Jakarta, 9 September 2025 – Belum genap satu hari menjabat sebagai Menteri Keuangan, Purbaya Yudhi Sadewa langsung mendapat kritik dari masyarakat atas pernyataannya terkait 17+8 Tuntutan Rakyat. Pernyataan itu dinilai tidak menunjukkan empati. Menyikapi hal tersebut, Purbaya menyampaikan permohonan maaf secara terbuka.
“Kalau kemarin ada kesalahan, saya mohon maaf. Ke depan akan lebih baik lagi,” ujar Purbaya usai acara serah terima jabatan di Gedung Kementerian Keuangan, Jakarta, Selasa (9/9/2025).
Purbaya berjanji akan lebih berhati-hati dalam menyampaikan pernyataan di ruang publik. Ia menyadari bahwa posisinya sebagai Menteri Keuangan membuat segala tindak-tanduknya mendapat sorotan dari media maupun masyarakat. Hal itu berbeda dengan jabatan sebelumnya sebagai Ketua Dewan Komisioner Lembaga Penjamin Simpanan (LPS) yang relatif jarang disorot publik.
“Saya masih pejabat baru di sini, menterinya juga menteri kagetan.
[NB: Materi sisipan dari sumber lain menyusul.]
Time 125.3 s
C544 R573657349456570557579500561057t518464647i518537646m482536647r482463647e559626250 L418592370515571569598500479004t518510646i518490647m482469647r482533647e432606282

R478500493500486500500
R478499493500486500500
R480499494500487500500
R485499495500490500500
Jadi kalau ngomong, kalau kata Bu Sri Mulyani, gayanya koboy. Waktu di LPS sih enggak ada yang monitor, jadi saya tenang. Ternyata di Kemenkeu beda, salah ngomong langsung dipelintir sana-sini,” jelasnya.
Ke depan, Purbaya menegaskan komitmennya untuk menjadi Menteri Keuangan yang baik. Ia bahkan menyatakan siap meminta masukan dari pendahulunya, Sri Mulyani Indrawati, demi memperkuat kebijakan fiskal dalam menjaga stabilitas ekonomi serta mendorong kesejahteraan masyarakat.
“Jadi ke depan tolong beri saya waktu untuk bekerja dengan baik. Nanti kalau sudah berapa bulan baru Anda kritik habis-habisan,” katanya.
Sebelumnya, pernyataan Purbaya mengenai 17+8 Tuntutan Rakyat yang muncul dalam aksi demonstrasi akhir Agustus 2025 menuai protes. Saat konferensi pers di Jakarta, Senin (8/9/2025), ia menyebut aspirasi tersebut hanya berasal dari sebagian kecil masyarakat yang merasa belum puas dengan kondisi ekonomi.
“Itu kan suara sebagian kecil rakyat kita. Kenapa? Mungkin sebagian ngerasa keganggu, hidupnya masih kurang,” ucapnya.
Meski demikian, Purbaya optimistis gelombang protes masyarakat akan mereda seiring perbaikan ekonomi nasional. Ia menilai, dengan tercapainya pertumbuhan ekonomi yang lebih tinggi, masyarakat akan lebih fokus pada peningkatan kesejahteraan dibandingkan turun ke jalan untuk berdemo.
“Once saya ciptakan pertumbuhan ekonomi 6 persen, 7 persen, itu akan hilang dengan otomatis. Mereka akan sibuk cari kerja dan makan enak dibandingkan mendemo,” ujarnya.